Today in Labor History July 16, 1934: The San Francisco General Strike began, with 150,000 workers participating. The longshoremen’s strike actually started on May 9 and lasted 83 days, leading ultimately to the unionization of all West Coast ports. The strike grew violent quickly, with company goons and police brutalizing longshoremen and sailors. They hired private security to protect the scabs they brought in to load and unload ships, housing them in moored ships and wall compounds that the strikers attacked. In San Pedro, two workers were killed by private security on May 15. Battles also broke out in Oakland, San Francisco, Portland and Seattle. On Bloody Thursday, July 5, in San Francisco, police attacked strikers with tear gas and with clubs while on horseback and later fired into the crowd, killing two and injuring others. A General Strike was called on July 14 and began on July 16, lasting 4 days. Many non-unionized workers joined the strike. Movie theaters and night clubs shut down. Many small businesses shut down & posted signs in solidarity with the strikers.

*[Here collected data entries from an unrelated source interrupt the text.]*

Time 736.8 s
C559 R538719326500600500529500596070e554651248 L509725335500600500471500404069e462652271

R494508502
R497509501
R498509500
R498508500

On July 17, the cops arrested 300 people they accused of being communists, radicals or subversives. The National Guard also blocked both ends of Jackson Street that day with machine gun-mounted trucks to aid vigilante attacks on the Marine Workers Industrial Union headquarters and the ILA soup kitchen. They raided many other union halls and communist organizations. Vigilantes kidnapped and beat a lawyer for the ACLU, as well as 13 radicals from San Jose, CA.
Today in Labor History July 14, 1789: Parisians stormed the Bastille during the French Revolution. The Bastille was a fortress, armory and political prison, and was a symbol of tyranny, feudal authority and the "divine" rights of kings. The Marquis de Sade had been imprisoned there and was transferred out only 10 days before the storming. The French Revolution succeeded in overthrowing the monarchy, replacing it with a bourgeois republic. However, it sparked optimism among working people throughout the world and inspired other revolutions, like the Haitian Revolution, in 1791.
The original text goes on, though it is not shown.